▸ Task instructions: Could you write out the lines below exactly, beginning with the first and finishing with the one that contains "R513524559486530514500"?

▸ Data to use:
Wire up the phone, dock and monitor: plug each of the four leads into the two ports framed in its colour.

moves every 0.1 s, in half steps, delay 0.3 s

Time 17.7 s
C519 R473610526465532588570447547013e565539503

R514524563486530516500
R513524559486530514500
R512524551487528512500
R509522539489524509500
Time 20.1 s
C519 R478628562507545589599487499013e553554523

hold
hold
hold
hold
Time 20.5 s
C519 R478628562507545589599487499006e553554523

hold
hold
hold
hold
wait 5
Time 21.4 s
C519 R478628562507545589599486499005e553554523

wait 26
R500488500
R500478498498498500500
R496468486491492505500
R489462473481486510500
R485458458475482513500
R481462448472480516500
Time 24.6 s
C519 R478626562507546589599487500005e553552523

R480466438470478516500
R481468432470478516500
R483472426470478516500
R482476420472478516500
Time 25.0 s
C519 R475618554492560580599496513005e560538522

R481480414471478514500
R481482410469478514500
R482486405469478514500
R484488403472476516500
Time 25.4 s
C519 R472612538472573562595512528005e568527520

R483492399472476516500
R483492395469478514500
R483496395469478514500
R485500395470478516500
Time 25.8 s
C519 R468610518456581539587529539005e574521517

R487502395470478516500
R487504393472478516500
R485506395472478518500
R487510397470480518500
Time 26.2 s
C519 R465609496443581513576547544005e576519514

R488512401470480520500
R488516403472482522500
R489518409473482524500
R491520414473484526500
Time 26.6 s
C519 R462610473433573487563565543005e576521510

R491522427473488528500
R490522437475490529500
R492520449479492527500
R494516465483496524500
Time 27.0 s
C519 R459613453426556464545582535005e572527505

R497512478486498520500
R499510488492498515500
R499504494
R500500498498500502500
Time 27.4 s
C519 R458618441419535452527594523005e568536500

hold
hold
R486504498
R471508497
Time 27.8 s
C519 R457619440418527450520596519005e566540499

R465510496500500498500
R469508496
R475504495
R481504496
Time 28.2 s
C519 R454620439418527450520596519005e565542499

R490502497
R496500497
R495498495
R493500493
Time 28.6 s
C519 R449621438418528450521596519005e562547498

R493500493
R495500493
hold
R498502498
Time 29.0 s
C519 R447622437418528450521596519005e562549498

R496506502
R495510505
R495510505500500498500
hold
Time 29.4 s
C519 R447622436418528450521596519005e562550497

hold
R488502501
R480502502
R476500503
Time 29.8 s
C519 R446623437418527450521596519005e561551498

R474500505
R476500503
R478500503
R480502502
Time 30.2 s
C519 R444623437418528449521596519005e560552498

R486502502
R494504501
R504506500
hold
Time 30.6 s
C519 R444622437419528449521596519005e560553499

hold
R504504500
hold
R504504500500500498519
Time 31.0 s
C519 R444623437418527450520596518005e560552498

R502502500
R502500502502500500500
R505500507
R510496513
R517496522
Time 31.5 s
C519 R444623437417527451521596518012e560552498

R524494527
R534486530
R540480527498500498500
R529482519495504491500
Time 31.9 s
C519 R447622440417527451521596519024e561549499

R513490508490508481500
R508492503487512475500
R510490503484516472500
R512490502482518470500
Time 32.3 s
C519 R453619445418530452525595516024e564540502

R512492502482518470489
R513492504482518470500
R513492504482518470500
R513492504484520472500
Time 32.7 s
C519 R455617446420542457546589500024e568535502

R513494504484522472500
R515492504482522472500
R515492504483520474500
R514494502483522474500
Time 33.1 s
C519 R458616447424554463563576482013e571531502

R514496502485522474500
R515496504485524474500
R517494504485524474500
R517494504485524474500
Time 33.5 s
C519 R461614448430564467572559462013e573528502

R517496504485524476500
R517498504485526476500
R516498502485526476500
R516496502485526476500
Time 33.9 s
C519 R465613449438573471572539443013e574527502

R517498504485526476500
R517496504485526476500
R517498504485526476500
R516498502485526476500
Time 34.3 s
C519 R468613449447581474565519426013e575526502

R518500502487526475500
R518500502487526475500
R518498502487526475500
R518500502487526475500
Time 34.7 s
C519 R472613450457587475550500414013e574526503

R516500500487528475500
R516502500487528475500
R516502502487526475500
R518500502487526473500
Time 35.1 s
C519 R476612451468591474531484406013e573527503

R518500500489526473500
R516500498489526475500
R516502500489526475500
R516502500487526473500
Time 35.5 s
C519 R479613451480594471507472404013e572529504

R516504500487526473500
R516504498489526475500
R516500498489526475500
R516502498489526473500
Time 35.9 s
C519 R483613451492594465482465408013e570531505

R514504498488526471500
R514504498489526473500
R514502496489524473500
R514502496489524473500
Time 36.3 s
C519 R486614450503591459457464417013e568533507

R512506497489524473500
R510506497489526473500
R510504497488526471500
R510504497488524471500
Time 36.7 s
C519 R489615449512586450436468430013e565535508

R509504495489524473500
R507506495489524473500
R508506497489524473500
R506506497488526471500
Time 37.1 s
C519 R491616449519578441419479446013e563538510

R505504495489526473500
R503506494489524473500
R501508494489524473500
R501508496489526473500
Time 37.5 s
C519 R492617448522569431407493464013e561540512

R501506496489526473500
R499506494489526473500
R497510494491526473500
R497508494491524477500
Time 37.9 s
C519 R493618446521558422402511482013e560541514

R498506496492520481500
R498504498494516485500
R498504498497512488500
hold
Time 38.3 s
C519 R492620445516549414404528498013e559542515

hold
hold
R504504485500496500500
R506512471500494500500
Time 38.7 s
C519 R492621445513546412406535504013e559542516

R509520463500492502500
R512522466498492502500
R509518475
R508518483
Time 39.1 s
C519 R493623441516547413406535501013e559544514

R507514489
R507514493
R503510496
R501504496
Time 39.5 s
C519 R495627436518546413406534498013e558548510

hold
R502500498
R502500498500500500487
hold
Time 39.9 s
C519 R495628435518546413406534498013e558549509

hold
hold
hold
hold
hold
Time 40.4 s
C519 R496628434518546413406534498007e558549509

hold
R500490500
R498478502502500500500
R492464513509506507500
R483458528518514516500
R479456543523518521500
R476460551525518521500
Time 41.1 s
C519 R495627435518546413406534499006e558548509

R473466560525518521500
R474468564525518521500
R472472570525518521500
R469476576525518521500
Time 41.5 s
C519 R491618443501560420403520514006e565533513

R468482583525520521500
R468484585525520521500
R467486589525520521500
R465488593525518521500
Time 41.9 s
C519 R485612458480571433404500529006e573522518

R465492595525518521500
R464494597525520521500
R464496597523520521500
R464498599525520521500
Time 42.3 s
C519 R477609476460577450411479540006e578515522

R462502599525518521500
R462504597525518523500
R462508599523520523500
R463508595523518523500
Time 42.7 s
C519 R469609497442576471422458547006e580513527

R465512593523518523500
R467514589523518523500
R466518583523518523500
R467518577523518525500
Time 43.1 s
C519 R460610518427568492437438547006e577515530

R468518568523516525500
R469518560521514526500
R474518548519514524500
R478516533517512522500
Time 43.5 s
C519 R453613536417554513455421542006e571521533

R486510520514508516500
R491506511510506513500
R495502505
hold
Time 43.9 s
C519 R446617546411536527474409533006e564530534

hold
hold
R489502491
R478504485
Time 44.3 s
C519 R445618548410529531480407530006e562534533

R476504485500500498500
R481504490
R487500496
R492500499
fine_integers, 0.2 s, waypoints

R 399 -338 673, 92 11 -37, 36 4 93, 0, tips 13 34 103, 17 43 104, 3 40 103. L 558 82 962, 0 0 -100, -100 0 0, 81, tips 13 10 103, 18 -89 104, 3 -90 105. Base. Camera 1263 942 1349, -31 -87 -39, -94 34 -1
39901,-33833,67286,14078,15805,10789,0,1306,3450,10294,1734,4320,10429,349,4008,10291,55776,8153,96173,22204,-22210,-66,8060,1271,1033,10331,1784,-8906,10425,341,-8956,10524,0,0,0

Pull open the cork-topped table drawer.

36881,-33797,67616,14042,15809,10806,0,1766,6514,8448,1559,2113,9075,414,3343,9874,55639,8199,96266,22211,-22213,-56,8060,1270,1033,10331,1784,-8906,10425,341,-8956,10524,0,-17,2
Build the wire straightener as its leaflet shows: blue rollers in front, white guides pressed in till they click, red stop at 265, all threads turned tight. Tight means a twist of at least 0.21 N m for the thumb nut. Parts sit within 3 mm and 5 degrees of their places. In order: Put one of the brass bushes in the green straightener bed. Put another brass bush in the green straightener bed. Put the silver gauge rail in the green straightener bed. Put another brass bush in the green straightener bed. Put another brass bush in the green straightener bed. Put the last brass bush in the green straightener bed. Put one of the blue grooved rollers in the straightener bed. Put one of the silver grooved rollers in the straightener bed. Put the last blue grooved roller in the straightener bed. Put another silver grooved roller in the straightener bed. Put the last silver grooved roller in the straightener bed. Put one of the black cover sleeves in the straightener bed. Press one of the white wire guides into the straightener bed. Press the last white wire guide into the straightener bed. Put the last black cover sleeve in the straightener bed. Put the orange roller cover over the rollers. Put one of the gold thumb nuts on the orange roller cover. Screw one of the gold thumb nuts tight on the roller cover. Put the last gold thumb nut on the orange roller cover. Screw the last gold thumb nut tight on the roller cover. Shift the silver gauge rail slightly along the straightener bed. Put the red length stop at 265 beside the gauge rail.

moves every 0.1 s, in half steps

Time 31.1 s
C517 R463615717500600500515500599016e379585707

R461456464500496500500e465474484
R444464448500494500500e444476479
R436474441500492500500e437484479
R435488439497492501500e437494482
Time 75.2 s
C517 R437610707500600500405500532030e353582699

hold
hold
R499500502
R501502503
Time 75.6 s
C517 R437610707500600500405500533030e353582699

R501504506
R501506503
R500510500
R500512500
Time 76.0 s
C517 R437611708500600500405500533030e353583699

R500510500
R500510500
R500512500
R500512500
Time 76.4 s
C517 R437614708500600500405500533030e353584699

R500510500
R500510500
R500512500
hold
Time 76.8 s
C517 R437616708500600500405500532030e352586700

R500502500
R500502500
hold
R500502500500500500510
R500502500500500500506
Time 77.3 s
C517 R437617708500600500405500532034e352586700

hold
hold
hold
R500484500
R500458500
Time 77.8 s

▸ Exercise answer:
Wire up the phone, dock and monitor: plug each of the four leads into the two ports framed in its colour.

moves every 0.1 s, in half steps, delay 0.3 s

Time 17.7 s
C519 R473610526465532588570447547013e565539503

R514524563486530516500
R513524559486530514500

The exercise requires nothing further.